Zuza Golińska’s new project will be a continuation of the artist’s reflection on the end of the world in the wake of a climate disaster. The narrative adopted by the artist will contain references to futuristic visions of life after and ways of surviving the apocalypse. What matters to Golińska is the methods of production, which she interprets in political terms; she is also interested in issues such as post-production, the end of the industrial age, the fall of the machine, mass and the city. Class considerations and alternative ways of social organisation, handmade production and reusing leftovers are also present in her reflection. The exhibition will have a site-specific character, with references to the original function of the current MWW seat.
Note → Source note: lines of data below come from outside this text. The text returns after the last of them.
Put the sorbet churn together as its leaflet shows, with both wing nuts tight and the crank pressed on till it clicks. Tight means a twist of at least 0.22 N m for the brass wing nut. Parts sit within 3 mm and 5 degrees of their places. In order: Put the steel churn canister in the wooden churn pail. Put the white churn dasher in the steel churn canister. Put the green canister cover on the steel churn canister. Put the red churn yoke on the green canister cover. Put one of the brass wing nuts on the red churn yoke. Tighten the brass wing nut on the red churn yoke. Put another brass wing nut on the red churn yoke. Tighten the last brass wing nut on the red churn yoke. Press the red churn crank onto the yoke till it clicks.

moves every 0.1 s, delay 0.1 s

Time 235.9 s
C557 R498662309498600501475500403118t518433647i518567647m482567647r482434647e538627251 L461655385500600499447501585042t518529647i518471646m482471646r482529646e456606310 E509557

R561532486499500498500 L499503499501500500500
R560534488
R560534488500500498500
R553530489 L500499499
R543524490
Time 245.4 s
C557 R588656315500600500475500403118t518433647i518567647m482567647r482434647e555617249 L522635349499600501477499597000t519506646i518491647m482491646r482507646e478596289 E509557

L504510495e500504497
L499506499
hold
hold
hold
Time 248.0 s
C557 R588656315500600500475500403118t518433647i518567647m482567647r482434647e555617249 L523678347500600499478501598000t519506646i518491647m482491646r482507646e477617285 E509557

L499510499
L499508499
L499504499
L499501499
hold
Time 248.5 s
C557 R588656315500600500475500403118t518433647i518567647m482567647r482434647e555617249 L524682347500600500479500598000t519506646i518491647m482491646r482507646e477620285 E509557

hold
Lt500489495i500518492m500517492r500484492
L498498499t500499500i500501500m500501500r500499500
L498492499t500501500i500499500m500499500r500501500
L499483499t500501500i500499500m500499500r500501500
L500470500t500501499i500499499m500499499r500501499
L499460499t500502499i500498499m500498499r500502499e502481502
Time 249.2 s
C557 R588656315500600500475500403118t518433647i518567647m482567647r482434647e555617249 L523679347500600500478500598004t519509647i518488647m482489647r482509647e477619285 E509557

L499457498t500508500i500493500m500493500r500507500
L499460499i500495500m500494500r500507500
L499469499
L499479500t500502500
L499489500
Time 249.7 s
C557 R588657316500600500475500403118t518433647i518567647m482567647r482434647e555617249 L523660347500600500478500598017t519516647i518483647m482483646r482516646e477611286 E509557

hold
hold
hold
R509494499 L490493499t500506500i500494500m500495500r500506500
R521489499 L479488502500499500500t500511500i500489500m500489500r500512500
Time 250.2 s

Netta Laufer / Tom Swoboda. Territory


Curator: Agata Ciastoń

An exhibition of an Israeli artist and a Polish practitioner whose work refers to the functioning of animals in contemporary, specific and oppressive spaces. The exhibition borrows its title from a series of Swoboda’s photographs documenting the spaces prepared for animals shown in zoos. A question about their functionality, demanding ergonomics and “naturalness” suggests that in this regard, creating a substitute for an artificial world is not easy. Laufer’s work, in turn, monitors the activity of animals in the strip separating Palestine and Israel. Their presence and behaviour in the sensitive zone are directly dependent on human conflicts.